The Black Cathedral by Marcial Gala, trans. by Anna Kushner
(FSG, January 7)
The author and architect Marcial Gala uses a chorus of voices to tell this tale of magic and utopia in Cuba. The Stuart family, led by their patriarch/preacher Arturo, moves to the city of Cienfuegos on the southern coast of the island. They’ve barely moved in when Arturo receives a divine mission: God wants the preacher to built a towering Cathedral, and awe-inspiring edifice that will be the fulcrum of a new Jerusalem. At the years roll on, and the cathedral rises and rises—but is never finished—Gala engages grittiness and whimsy in an intricate conversation between the people who live in its shadow. He orchestrates narratives from gangsters, religious fanatics, a serial killer, even a ghost, all to dissect modern Cuba and the blurry edges between the real world and the magic teeming just outside.
The Seep by Chana Porter
(Soho Press, January 21)
Playwright Chana Porter’s debut novel looks at grief, loss, and alien invasion. Trina Goldberg-Oneka is a fifty-year-old trans woman deeply in love with her wife, Deeba. They know that The Seep, an unstoppable alien entity, is coming to conquer Earth, and they do their best to steel themselves for its arrival. But when it comes, it isn’t what anyone feared—The Seep connects everyone in a bliss beyond imagining. Capitalism and class divisions fall, humanity is united, and people find that anything they imagine can become reality. With this new world opening before them, Deeba makes a joyful decision to be reborn as a baby. But this means leaving a heartbroken Trina behind. She stumbles through her life, numbing herself with alcohol, until she finds a boy as lost as she is.

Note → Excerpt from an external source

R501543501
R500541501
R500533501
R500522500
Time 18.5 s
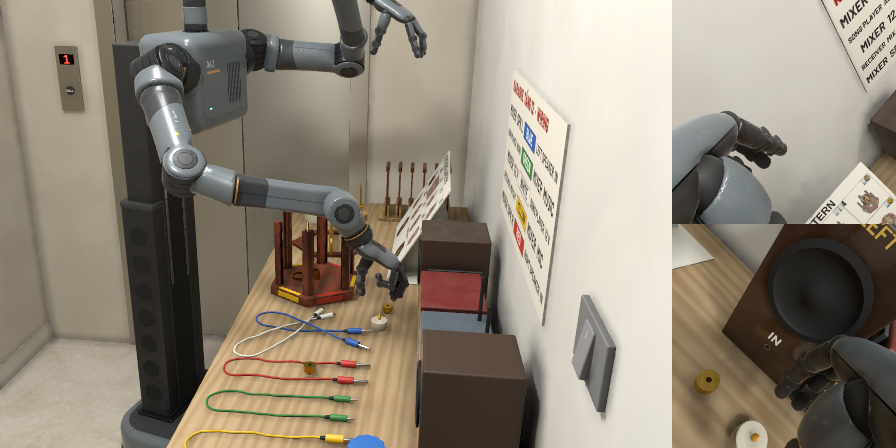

Can the two free each other from The Seep? And even if they can…what kind of life can you live after you’ve rejected eternal happiness?
Riot Baby by Tochi Onyebuchi
(Tor Books, January 21)
When civility fails, and politeness fails, and overachieving fails, and working yourself down until there’s barely any you left fails, sometimes all you can rely on is the kind of bright anger that destroys everything it touches.
But can hope rise from that destruction?
Ella and Kev grew up in Los Angeles during the Uprising. Like a lot of Black children of their generation, their earliest memories were scarred by the images of Rodney King on the news every night. Their mother moves them to the Bronx, where racism, gangs, and the constant threat of police violence tower around them. But Ella was born different. Ella can see the future, she can do…things…with her mind. And when she sees yet another news story, about yet another murder, she vanishes. She trains herself, stretches herself, begins to learn all the things her power can do. It’s exhilarating to realize you can raze a city to the ground. But when her little brother Kev is the next name in the news, the next Black boy thrown into Rikers and left to rot, Ella has to decide whether she’ll use her power to save him—or whether her power could create a new future.